Outsourcing manufacturing to China caused a huge shift in how the world does business. This outsourcing increase has forced companies to stop thinking locally and start thinking globally. Here are three reasons outsourcing to China has created a better world economy.
Trial and error is the mantra of many entrepreneurs. The major problem with each of these change cycles was the incremental cost incurred with little return. By outsourcing to China, many of these business visionaries reduced cost per revision, which led to more products reaching the open market. Struggling businesses are also able to reduce their costs by outsourcing. Increased profit margins meant fewer units needed to be sold. A struggling company can then keep their doors open and preserve jobs.

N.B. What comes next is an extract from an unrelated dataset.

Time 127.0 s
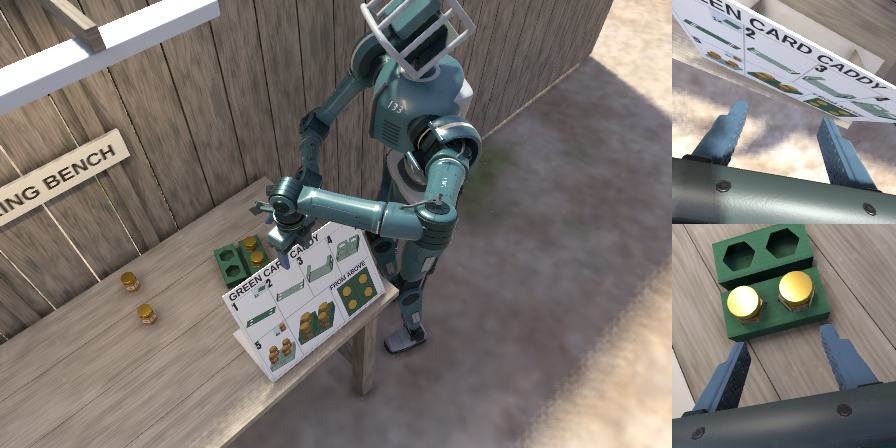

China has the largest rare mineral market in the world. This vast marketplace is one reason China can produce electronics at a reduced cost. These low-cost electronics have allowed the world to share information and grow in efficiency. African nations are finding cellphones more economical to run than landlines. Furthermore, the one laptop per child project gave developing countries many new education possibilities. China also produces nearly half of the world’s steel, which has led to more economical building production worldwide. On the flip side, China’s demand for timber was a primary reason the American lumber industry rebounded quickly after the housing recession.
Outsourcing has an interesting effect in the countries receiving this new business. When class mobility becomes easier to obtain, whether poor to middle-class or middle-class to rich, more demand is created. Those that develop the products for outsourcing also become consumers of the products.
The lower design cost, availability of materials, and increased class mobility make outsourcing manufacturing to China a very practical idea. This practice not only benefits China, but the entire world.